Underriner Emphasizes NADA Commitment to Fuel Economy Debate
William P. Underriner
LAS VEGAS, Nev. (Feb. 6) — Incoming 2012 NADA Chairman William P. Underriner brought loud cheers from a standing-room-only audience when he said NADA would continue to challenge the proposed federal fuel-economy standards mandating vehicles meet 54.5 mpg by 2025.
Speaking at the closing session of the annual NADA Convention and Expo, Underriner said the proposed standards appear unreasonable and may well price "millions of Americans out of the market."
"We want a full and fair public debate on the underlying assumptions of this rule. And we simply don't understand the rush," Underriner said to sustained applause. "Let's not forget that new, aggressive fuel-economy regulations went into effect just last year. We need to see how the market responds to that first phase before rushing to the second phase."
Underriner emphasized that although the EPA has estimated the new requirement will add $3,000 to the cost of each vehicle, "the EPA has been wrong before. The increased costs could be much higher."
Underriner also said federal regulators seem not to understand that the main consideration for buyers is the vehicle’s upfront cost, not its long-term fuel savings. That turns the fuel-economy issue into a price-point/affordability issue, he noted.
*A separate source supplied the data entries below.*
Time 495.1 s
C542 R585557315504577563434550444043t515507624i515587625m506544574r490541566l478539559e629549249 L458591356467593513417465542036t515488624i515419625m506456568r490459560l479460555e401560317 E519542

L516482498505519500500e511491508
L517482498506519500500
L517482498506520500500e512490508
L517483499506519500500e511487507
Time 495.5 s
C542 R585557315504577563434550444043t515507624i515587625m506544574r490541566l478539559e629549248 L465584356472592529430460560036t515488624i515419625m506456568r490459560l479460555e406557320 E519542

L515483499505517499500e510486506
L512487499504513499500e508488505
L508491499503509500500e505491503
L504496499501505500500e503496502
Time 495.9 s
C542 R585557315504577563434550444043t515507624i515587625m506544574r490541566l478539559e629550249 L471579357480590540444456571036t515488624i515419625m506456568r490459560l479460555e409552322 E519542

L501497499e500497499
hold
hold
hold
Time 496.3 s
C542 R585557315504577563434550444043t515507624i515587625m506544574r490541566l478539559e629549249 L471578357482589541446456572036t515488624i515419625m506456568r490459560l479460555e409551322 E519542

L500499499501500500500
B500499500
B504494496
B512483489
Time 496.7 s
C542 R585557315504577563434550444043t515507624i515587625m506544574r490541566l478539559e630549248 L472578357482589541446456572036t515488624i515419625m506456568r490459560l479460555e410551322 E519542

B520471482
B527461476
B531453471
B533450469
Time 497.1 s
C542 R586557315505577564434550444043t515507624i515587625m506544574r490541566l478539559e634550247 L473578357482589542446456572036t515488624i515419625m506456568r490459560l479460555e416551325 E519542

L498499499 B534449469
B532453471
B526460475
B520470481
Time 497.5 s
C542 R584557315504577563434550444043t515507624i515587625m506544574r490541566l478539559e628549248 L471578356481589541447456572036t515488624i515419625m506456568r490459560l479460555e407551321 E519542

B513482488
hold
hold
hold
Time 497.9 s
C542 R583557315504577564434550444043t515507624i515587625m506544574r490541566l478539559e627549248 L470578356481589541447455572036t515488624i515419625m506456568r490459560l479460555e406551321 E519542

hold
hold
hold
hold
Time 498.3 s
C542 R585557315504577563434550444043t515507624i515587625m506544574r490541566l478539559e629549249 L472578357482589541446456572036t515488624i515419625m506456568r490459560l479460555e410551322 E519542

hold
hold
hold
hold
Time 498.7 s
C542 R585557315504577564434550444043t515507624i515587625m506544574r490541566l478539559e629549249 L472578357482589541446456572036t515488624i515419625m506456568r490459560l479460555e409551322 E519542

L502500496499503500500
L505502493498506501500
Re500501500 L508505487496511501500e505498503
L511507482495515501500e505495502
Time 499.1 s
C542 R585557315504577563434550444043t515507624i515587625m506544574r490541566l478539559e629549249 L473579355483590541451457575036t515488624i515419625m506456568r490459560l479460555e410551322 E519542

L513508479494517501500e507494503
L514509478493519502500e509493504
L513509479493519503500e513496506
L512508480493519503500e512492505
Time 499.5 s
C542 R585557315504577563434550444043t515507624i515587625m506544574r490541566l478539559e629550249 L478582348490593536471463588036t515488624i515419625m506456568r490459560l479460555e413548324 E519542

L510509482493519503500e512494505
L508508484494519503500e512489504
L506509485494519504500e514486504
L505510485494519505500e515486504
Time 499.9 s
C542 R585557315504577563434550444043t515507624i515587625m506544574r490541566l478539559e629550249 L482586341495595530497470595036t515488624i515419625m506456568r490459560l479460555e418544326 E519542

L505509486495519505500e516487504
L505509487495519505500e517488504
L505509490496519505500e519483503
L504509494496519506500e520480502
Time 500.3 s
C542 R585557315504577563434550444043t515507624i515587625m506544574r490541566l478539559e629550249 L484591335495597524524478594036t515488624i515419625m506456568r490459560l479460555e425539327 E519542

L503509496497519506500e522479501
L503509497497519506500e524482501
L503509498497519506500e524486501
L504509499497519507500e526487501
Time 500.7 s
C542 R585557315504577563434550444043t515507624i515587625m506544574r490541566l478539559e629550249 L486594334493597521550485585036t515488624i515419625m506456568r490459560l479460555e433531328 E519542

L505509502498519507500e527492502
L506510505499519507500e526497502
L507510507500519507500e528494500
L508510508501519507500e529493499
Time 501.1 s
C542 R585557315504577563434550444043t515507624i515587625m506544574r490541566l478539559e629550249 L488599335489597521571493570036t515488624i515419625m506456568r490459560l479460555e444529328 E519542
Underriner presented new economic data showing that if the average cost of a car rises from $12,000 to $15,000, as many as 7.5 million Americans will be priced out of the market. “That means 7.5 million fewer customers in our showrooms.”
"We already know what that's like," Underriner said. "We've lived that nightmare. We don't want to repeat it.”
Further, Underriner said, if new cars are not purchased, there will be no fuel-economy benefits.
“Nobody else is raising the tough questions in Washington,” he said. “NADA is talking to the Office of Management and Budget. We are talking to the EPA, to NHTSA and Congress. What we do makes a difference. That's why all of us must stay involved in NADA."